Flagrante impressionante mostra luta pela sobrevivência na natureza mineira
Um momento fascinante da vida selvagem foi registrado por um visitante durante um passeio nas trilhas do Eco Parque Coração da Canastra, localizado na cidade de Capitólio, em Minas Gerais. Jonathan Rodrigues de Souza testemunhou e filmou uma cena rara: uma serpente boipeva tentando engolir um sapo-cururu que aparentava ser significativamente maior do que ela.
Encontro inesperado nas trilhas
Jonathan relata que a experiência foi completamente inesperada e chamou sua atenção imediatamente. "Jamais imaginei ver uma cena tão fascinante, nunca havia presenciado algo assim na vida. Foi realmente fantástico", afirmou o visitante, que enviou o vídeo para a equipe do Terra da Gente.
O que mais impressionou foi a evidente dificuldade enfrentada pela serpente durante a tentativa de predação. O sapo-cururu, utilizando seus mecanismos de defesa naturais, parecia grande demais em comparação com o tamanho da cobra, criando um impasse visualmente intrigante.
Defesa estratégica do anfíbio
A herpetóloga Karina Banci, do Instituto Butantan, explica que o sapo-cururu possui mecanismos de defesa bem desenvolvidos. "Quando os sapos estão 'inflados', como se fossem um balão cheio de ar, o predador poderia se sentir intimidado pelo tamanho da presa e pela dificuldade de deglutição e manipulação", detalha a especialista.
Essa estratégia de inflar o corpo serve para fazer o animal parecer maior do que realmente é, além de expor as glândulas parotoides localizadas nas costas, que produzem substâncias tóxicas. Curiosamente, essa mesma técnica pode ser vantajosa em ambientes aquáticos, ajudando o sapo a flutuar e dificultando a captura por predadores aquáticos.
Adaptações especiais da boipeva
Apesar das defesas do sapo-cururu, a boipeva apresenta adaptações específicas para lidar com esse tipo de presa.
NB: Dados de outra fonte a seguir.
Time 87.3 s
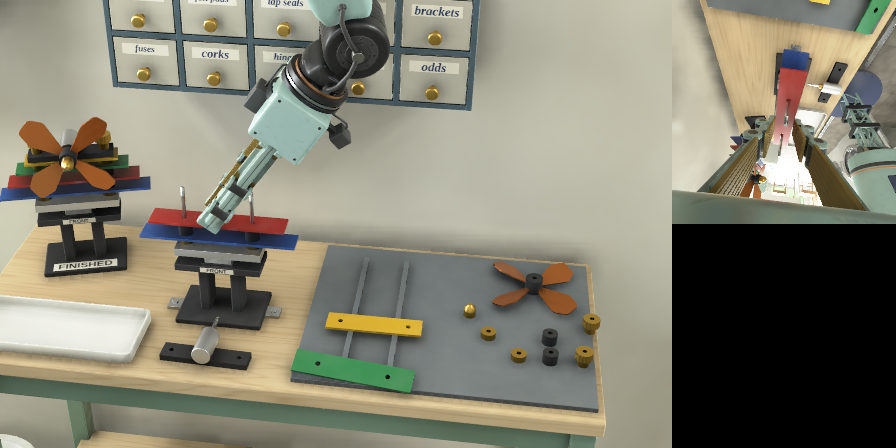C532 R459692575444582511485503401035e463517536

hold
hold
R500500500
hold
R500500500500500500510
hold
Segundo a pesquisadora, esta serpente não venenosa possui dentição áglifa e apresenta heterodontia - dentes de formatos diferentes ao longo da boca.
"Quando vai capturar o cururu, portanto, a boipeva gira a cabeça em 180º para morder a parte superior do sapo. Esses dentes mais desenvolvidos no fundo da sua boca acabam furando a barriga do sapo, fazendo com que ele murche e possibilitando sua ingestão pela serpente", explica Karina Banci.
Desfecho desconhecido
Jonathan não acompanhou o final da interação entre predador e presa. Como o processo de ingestão parecia demandar bastante tempo devido às dificuldades enfrentadas pela serpente, o visitante decidiu seguir seu passeio sem saber o desfecho da história.
Inicialmente, ele relata ter sentido compaixão pelo sapo, mas logo reconheceu que se tratava de um processo natural da vida selvagem. "Fiquei com o coração apertado ao ver a situação do sapo. Depois, porém, reconheci que se trata de um processo natural da vida na natureza", compartilhou.
Interação comum no ecossistema
A especialista do Butantan ressalta que esse tipo de interação é comum na natureza. A boipeva se alimenta principalmente de lagartos e anuros - grupo que inclui sapos, rãs e pererecas - sendo o sapo-cururu uma de suas presas habituais.
"Alguns registros mostram que, às vezes, elas acabam sendo mais 'gulosas' do que deveriam", comenta Karina sobre a possibilidade de a serpente ter escolhido uma presa muito grande. A pesquisadora também destaca que muitas cobras são capazes de engolir presas maiores que seu próprio corpo, uma adaptação evolutiva notável.
Jonathan afirma que experiências como essa o fazem prestar ainda mais atenção aos acontecimentos da natureza durante seus passeios. O registro serve como um lembrete das complexas relações ecológicas que ocorrem constantemente em nossos ecossistemas, muitas vezes longe dos olhos humanos.